Saturday, 7 September 2013

Back in the jug again

School started again last Monday. I was dreading the swift transition from freedom and autonomy to the serfdom of employment, and it reminded me of Geoffrey Willans' wry comments on the return to school. The teachers and support staff came in for two days of time-wasting pep talks, the uplifting effects of which which were nullified by the news that our lunch duties, which I have hitherto used to supplement my lowly pay, are now to be unpaid - no, wait, we are to get a 'free' lunch in return. Shocked by this news, I blocked out the drone of the speakers, whose statistics on GCSE results sent the ICT teacher to sleep.
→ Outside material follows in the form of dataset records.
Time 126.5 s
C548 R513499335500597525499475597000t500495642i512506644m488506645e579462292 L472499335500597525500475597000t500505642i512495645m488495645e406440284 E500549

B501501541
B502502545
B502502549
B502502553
On Wednesday the shiny, squeaky 7s came in. They're taller than average this year. In fact, had the 11s of last year still been with us, they would have had a nasty realisation that their bully-boy behaviour was going to cut no ice with these lanky kids, up whose noses they would have to squint as they demanded their lunch-money/phone/ipod. (Not that that happens at my school, I hasten to add… since the expulsion of Fat-Fabio-who-had-unfeasibly-small-feet, we have had no student-on-student muggings).

The 7s dropped things all round school. 'Miss, I've dropped my pencil.' 'So you have! Pick it up then.' They got confused and lost. 'Everything okay?' I asked of at least five separate kids, whose sweaty brows and panicky faces gave them away. They twitched and fiddled in the effort of concentrating on the two days of talks, from the head, the deputy heads, the head of year, form tutors and eventually teachers.
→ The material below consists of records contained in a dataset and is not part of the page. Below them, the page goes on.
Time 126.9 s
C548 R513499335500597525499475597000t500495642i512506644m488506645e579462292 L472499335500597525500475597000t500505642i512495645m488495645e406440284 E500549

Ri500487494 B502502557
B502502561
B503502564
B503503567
I relish these early days. The headmaster reminds them that they have the opportunity to leave behind their old persona. Their primary-school self can be ditched in favour of a new, 'good' self. A clean slate, he says. It isn't that easy, of course, as any fule kno. The problems, whether at school or home, are often still present despite the move from little to big school. It takes a while for the dust to settle in a move like this. It's very easy to be kind to them. I don't know what they are really like yet. I have few clues as to which of them is spoilt beyond redemption, which neglected, or charming, confident or lonely. Most of them are sweet, eager to please, to settle in, to be liked, noticed and approved of. I'm hoping the best for all of them. The least likely can turn everything around in the course of the next five to seven years.

I am losing P, and gaining E. Also vision-impaired, there is a sharp contrast between him and my student of last year. But that's for another post.